Выбрать главу

Когда Ельцину, да и всему ЦК, стало известно, что Лигачев, руководивший в это время аппаратом Секретариата ЦК, взялся собирать «компромат» на Ельцина, последний, не чувствуя больше поддержки Горбачева, сам подал в отставку, но, уходя, громко хлопнул дверью: на «праздничном» пленуме ЦК, посвященном 70-летию Октября, Ельцин выступил с резкой критикой «роста славословия» Горбачева, которое может породить новый «культ личности». Пленум обиделся больше всего на то, что Ельцин испортил им праздник.

Вскоре началась подготовка к XIX-ой партконференции; по недемократичной инструкции ЦК, все обкомы формировали свои делегации на конференцию совершенно произвольно. Опасаясь горбачевской немилости, Ельцина ни один обком в свою делегацию добром не взял бы, и попал он на конференцию лишь под угрозой забастовок на некоторых свердловских заводах. Слово для выступления ему не давали, но он самовольно вышел на трибуну и не сошел с нее, пока конференция его не выслушала.

На конференции Ельцин выступил еще резче, чем на октябрьском пленуме. Относительно квази-коммунистической партии он прямо заявил, «что со временем она сильно деформировалась в худшую сторону»; что выборы делегатов на конференцию не были демократическими; что партийные постановления от имени ЦК издает его «аппарат»; что не только партия, но даже члены ЦК не знают, как расходуются деньги партийного бюджета, а партийную кассу Центральная Ревизионная Комиссия не ревизует и т.д. Потом досталось Перестройке: «Объявили о ней без достаточного анализа причин возникшего застоя, анализа современной обстановки в обществе, без глубокого анализа в разрезе истории допущенных партией ошибок и упущений» и т.д.
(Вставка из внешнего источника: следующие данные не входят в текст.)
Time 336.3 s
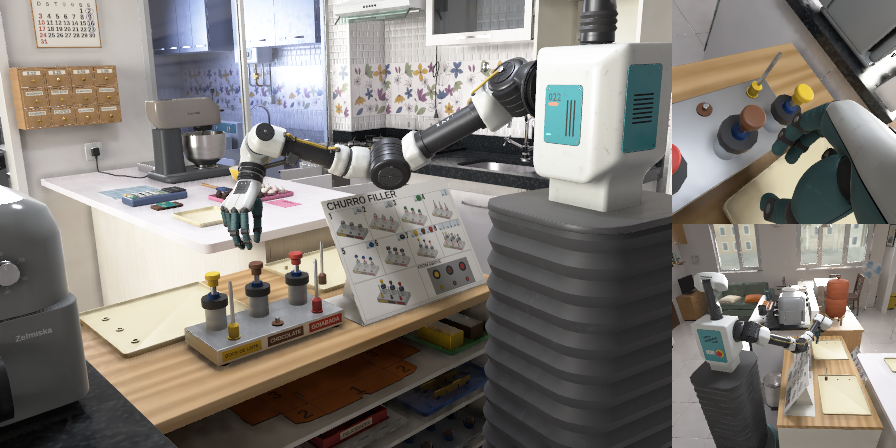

Напомнив, что «за 70 лет мы не решили главных вопросов - накормить и одеть народ, обеспечить сферу услуг, решить социальные вопросы», Ельцин возложил вину за годы Застоя на Политбюро, чуть не пальцем указывая на тех, «кто по 10, 15, 20 лет и тогда, и сейчас в Политбюро» заседали, но Застой не предотвратили. Председателю Комитета Партийного Контроля Соломенцеву Ельцин предъявил прямое обвинение в том, что он побоялся и сейчас боится привлечь крупных руководителей республик, областей за взятки, за миллионный ущерб государству, «...наверняка зная о некоторых из них». «А потом мы удивляемся, что некоторые крупные партийные руководители погрязли в коррупции, взятках, приписках, потеряли порядочность, нравственную чистоту, скромность, партийное товарищество».

К сожалению, положительная программа у Ельцина была менее впечатляющей: не бояться плюрализма мнений («наличие отличного мнения меньшинства не разрушит, а укрепит единство партии» - для твердолобых геронтократов это была недопустимая ересь); все внутрипартийные выборы должны быть «общими, прямыми и тайными», «надо, наконец, ликвидировать продовольственные «пайки» для, так сказать, «голодающей» номенклатуры, исключить элитарность в обществе, исключить и по существу, и по форме слово «спец» из нашего лексикона, так как у нас нет спецкоммунистов» (самый опасный подкоп под благосостояние начальствующего сословия); смело доверять руководящие посты молодежи; чаще практиковать всенародные референдумы; создать такой механизм, который исключал бы возможность зарождения вождизма и культа личности (увы, такой механизм уже которое десятилетие изобретает все мировое коммунистическое движение, но до сих пор безуспешно).

Выступление Ельцина взбудоражило конференцию перед самым закрытием прений, выступить больше никому не дали. Характерно, что половину всего своего заключительного слова Горбачев потратил на полемику с Ельциным по мелким деталям, а вот отрицать наличие в ЦК высокопоставленных взяточников даже не пытался.

После такого выступления Ельцин приобрел буквально всемирную известность, как первый русский диссидент новой, перестроечной эпохи. Появление на квази-советской сцене такой яркой бунтарской фигуры моментально превратило его (без его согласия!) в лидера криминальной буржуазии, больше всех заинтересованной в Перестройке и обиженной на медлителя Горбачева. Не случайно острыми политическими лозунгами сопровождалась, казалось бы, спекулятивно-коммерческая операция, когда кооперативы скупали в государственной торговле тускло-цветные майки и футболки, наносили на них яркие портреты Ельцина и продавали втридорога.